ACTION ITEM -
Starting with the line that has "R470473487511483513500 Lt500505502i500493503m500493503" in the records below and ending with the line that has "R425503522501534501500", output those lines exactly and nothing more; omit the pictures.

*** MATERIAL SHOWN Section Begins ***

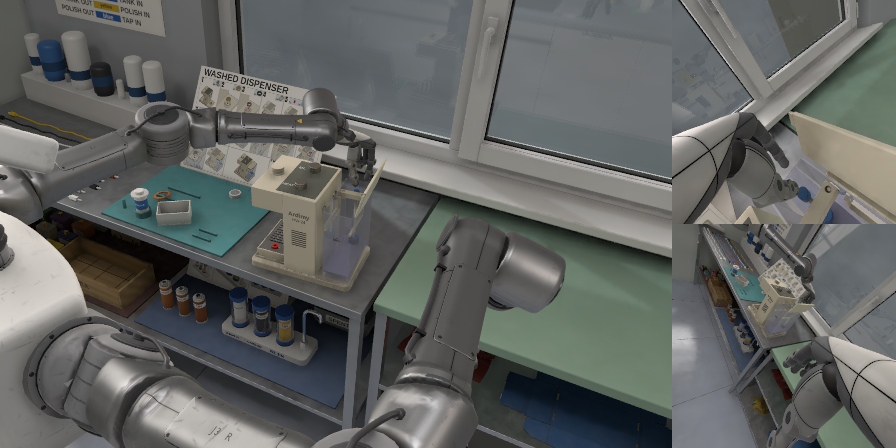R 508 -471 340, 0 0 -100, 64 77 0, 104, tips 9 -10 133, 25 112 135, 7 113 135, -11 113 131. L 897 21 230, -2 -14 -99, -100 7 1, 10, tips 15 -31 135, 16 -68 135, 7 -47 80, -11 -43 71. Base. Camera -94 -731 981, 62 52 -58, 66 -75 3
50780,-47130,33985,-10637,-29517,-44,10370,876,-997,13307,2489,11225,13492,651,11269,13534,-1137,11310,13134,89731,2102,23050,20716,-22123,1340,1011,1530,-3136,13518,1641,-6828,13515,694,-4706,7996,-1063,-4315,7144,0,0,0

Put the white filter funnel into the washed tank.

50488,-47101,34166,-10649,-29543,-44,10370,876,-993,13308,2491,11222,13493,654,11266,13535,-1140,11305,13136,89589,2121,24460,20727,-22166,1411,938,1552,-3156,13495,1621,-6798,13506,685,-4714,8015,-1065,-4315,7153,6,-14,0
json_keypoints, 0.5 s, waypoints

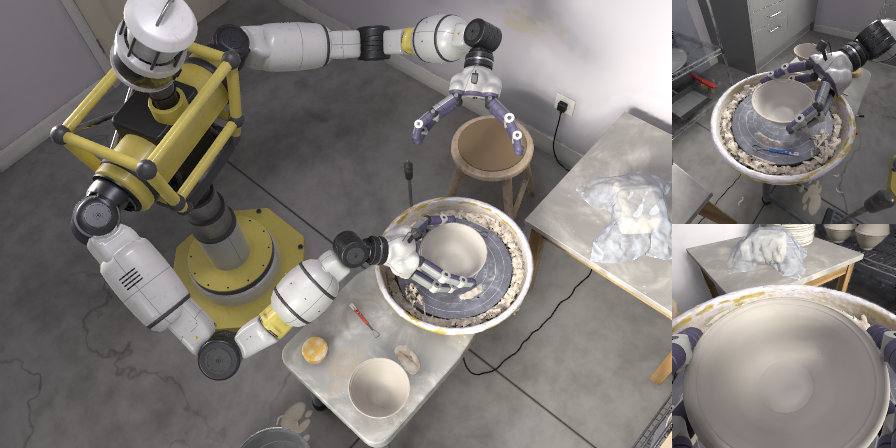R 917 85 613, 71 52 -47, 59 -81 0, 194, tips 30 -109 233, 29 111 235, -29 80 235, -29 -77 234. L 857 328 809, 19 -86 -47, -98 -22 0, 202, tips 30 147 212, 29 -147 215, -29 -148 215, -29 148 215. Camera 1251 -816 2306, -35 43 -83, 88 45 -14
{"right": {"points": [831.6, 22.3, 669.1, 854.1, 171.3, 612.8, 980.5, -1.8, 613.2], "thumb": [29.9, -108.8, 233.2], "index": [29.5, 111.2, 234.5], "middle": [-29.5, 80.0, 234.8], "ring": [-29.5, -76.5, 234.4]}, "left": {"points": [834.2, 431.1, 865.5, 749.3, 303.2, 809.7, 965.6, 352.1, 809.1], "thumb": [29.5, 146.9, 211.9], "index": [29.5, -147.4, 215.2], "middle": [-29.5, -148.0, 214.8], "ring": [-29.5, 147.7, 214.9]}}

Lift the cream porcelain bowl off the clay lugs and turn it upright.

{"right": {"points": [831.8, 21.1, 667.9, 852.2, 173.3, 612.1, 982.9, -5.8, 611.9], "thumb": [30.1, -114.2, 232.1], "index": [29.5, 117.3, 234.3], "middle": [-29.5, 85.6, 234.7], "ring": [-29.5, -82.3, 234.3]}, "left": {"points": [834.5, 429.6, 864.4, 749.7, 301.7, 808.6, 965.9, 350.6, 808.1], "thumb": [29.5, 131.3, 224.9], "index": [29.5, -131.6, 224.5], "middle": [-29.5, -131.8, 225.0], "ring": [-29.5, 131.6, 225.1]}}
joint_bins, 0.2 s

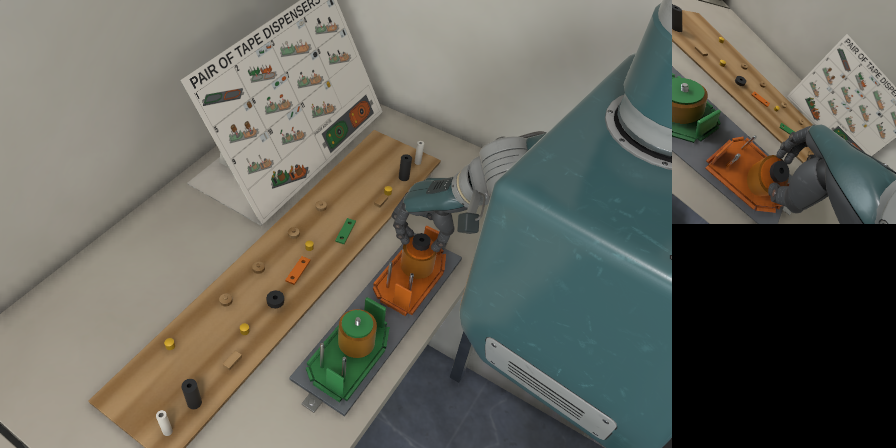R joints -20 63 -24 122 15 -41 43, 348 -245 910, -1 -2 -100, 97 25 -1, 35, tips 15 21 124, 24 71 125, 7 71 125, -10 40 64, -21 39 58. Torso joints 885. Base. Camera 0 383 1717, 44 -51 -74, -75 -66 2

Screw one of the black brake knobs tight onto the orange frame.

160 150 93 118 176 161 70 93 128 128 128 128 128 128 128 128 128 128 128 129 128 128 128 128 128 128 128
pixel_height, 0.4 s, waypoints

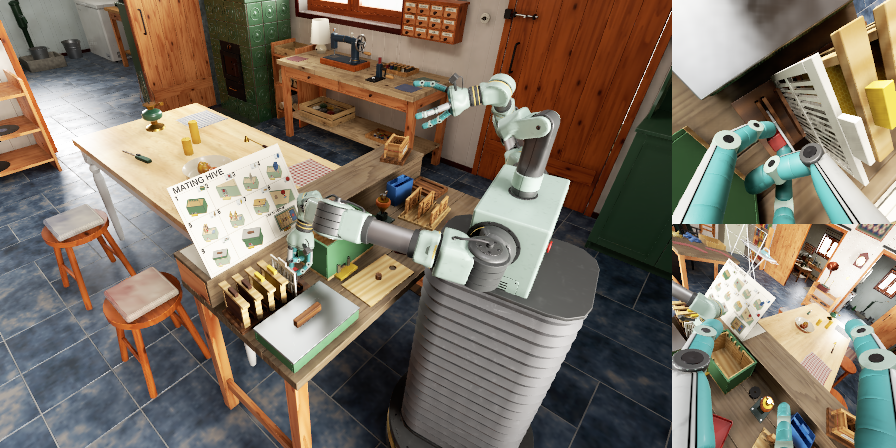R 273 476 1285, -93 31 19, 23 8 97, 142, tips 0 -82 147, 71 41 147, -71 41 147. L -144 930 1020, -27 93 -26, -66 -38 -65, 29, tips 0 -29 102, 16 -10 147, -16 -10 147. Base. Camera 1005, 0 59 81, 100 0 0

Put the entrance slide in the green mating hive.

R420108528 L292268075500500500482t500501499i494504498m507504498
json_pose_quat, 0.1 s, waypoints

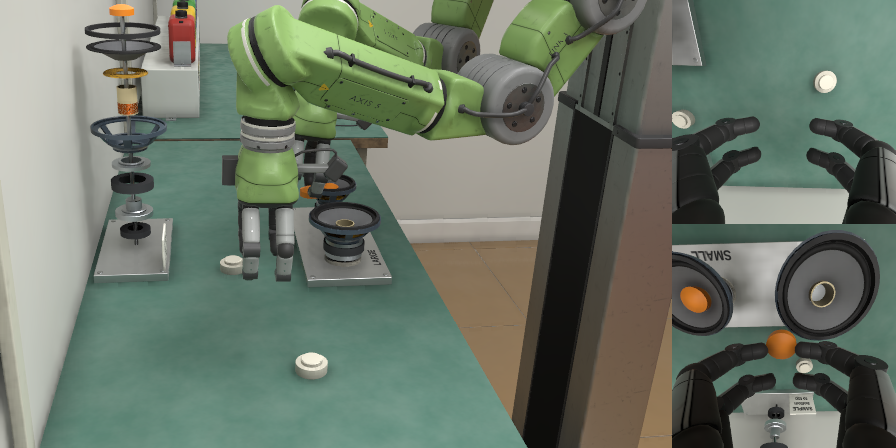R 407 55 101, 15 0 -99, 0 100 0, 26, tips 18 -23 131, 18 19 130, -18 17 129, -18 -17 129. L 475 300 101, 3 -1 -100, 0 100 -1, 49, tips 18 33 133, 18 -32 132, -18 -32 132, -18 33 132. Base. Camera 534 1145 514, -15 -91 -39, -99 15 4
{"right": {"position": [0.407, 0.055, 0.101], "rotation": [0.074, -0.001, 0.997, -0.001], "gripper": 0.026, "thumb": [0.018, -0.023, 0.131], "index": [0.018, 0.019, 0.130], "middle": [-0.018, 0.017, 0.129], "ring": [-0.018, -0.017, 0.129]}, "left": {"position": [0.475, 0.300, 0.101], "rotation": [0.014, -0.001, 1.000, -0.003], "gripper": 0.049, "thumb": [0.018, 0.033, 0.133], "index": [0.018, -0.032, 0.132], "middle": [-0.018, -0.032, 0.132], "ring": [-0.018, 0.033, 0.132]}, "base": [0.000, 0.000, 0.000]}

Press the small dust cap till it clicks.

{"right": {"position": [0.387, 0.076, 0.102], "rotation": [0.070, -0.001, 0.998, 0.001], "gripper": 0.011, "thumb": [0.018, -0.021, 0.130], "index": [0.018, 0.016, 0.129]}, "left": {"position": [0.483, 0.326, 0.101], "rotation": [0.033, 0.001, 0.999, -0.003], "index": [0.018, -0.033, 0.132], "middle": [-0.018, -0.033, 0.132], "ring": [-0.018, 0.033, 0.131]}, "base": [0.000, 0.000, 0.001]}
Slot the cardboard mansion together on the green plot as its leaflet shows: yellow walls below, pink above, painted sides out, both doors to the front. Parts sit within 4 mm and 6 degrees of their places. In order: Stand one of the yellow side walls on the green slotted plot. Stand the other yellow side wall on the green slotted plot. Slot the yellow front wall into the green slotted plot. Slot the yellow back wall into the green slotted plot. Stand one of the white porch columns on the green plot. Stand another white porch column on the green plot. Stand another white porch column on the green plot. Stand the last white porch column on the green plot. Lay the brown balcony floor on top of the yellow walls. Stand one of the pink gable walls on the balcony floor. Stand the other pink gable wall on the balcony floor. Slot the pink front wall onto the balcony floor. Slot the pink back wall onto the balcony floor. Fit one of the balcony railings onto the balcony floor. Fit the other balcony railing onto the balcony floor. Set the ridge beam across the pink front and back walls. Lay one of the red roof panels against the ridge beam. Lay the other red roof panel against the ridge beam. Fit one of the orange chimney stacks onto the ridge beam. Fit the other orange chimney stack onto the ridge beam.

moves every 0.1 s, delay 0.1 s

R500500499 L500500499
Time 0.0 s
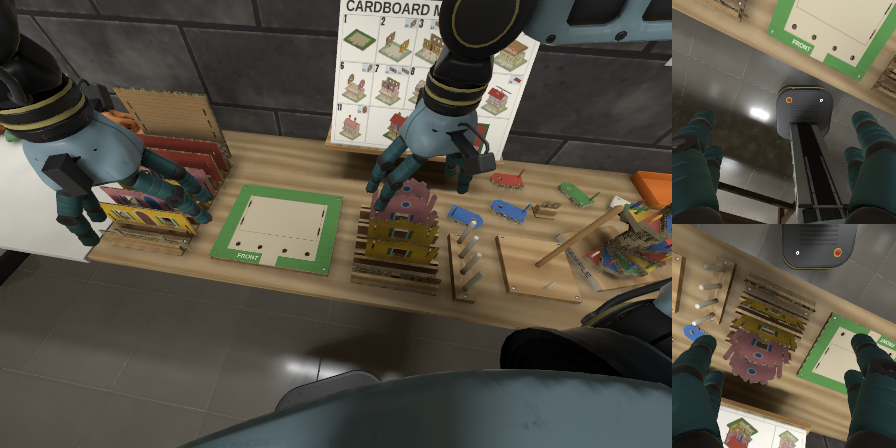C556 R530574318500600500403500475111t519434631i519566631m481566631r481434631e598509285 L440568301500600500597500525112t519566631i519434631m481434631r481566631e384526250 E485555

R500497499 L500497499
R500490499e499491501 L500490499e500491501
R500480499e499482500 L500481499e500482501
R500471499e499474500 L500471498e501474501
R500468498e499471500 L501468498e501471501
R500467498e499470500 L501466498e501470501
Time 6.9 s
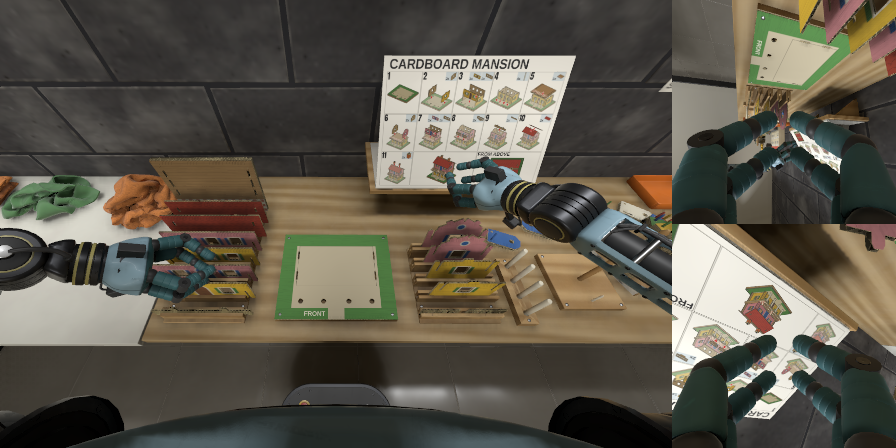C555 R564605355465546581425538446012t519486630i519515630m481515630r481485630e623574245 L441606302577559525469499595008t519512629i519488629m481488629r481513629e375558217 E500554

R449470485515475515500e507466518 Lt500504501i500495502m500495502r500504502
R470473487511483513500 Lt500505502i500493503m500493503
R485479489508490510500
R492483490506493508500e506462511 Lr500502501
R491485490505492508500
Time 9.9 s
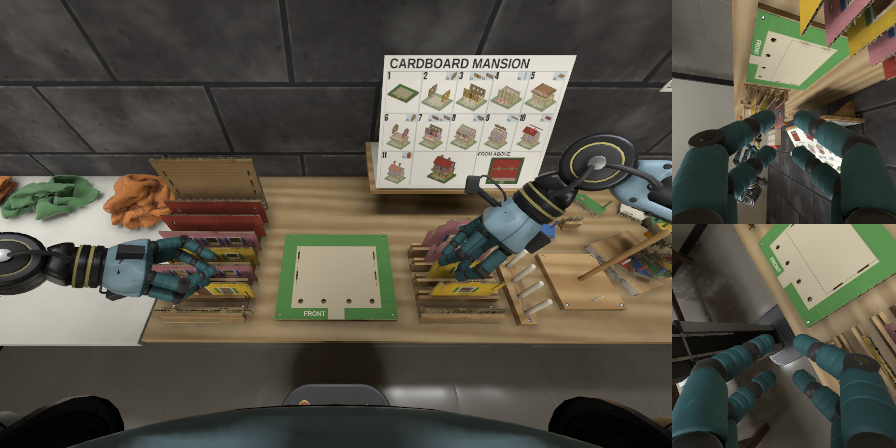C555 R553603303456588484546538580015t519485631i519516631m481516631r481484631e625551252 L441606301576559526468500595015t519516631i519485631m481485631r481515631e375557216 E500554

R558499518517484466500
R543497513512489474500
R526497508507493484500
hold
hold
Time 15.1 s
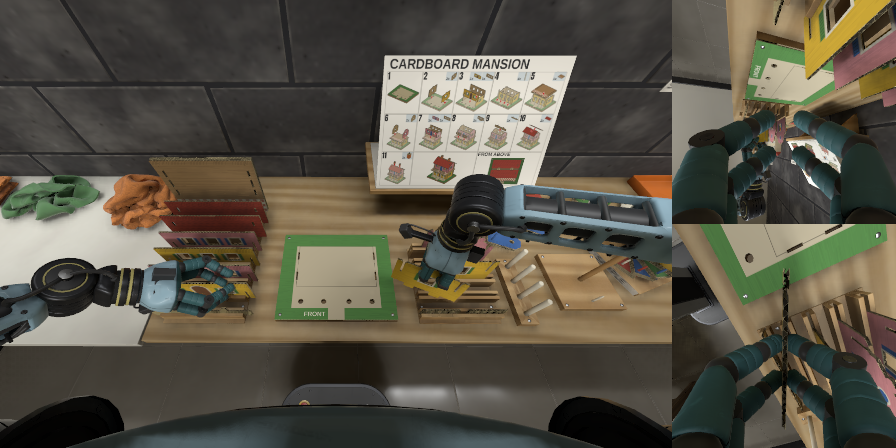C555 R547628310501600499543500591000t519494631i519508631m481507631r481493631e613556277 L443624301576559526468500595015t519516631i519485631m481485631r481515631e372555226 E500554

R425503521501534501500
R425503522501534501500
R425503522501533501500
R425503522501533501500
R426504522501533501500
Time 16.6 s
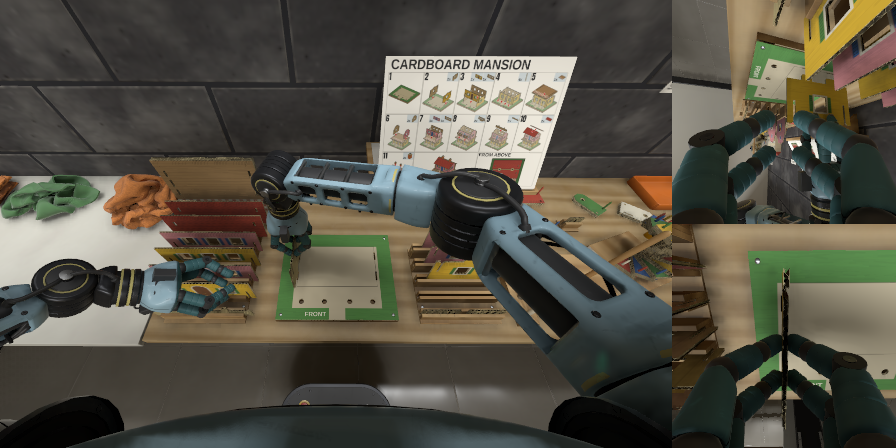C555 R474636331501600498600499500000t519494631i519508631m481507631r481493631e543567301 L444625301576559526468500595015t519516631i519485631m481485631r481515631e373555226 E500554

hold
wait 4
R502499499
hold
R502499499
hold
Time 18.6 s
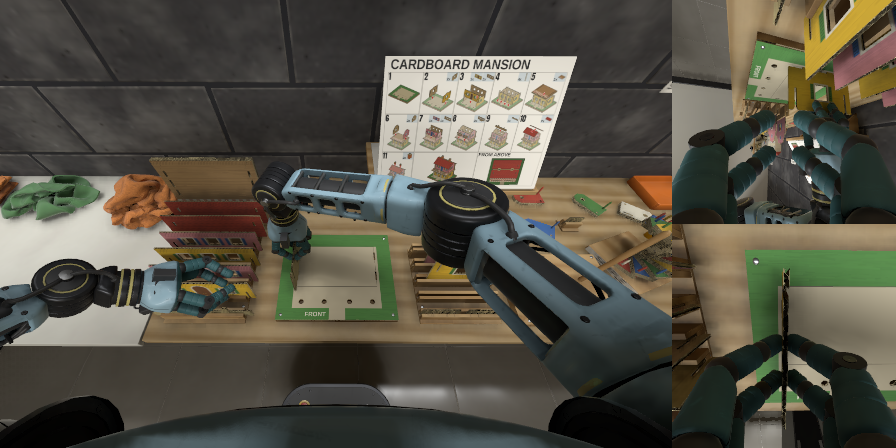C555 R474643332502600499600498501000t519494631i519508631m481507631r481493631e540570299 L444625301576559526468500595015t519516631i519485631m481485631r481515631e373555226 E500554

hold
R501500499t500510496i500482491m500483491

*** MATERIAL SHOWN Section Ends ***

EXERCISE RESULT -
R470473487511483513500 Lt500505502i500493503m500493503
R485479489508490510500
R492483490506493508500e506462511 Lr500502501
R491485490505492508500
Time 9.9 s
C555 R553603303456588484546538580015t519485631i519516631m481516631r481484631e625551252 L441606301576559526468500595015t519516631i519485631m481485631r481515631e375557216 E500554

R558499518517484466500
R543497513512489474500
R526497508507493484500
hold
hold
Time 15.1 s
C555 R547628310501600499543500591000t519494631i519508631m481507631r481493631e613556277 L443624301576559526468500595015t519516631i519485631m481485631r481515631e372555226 E500554

R425503521501534501500
R425503522501534501500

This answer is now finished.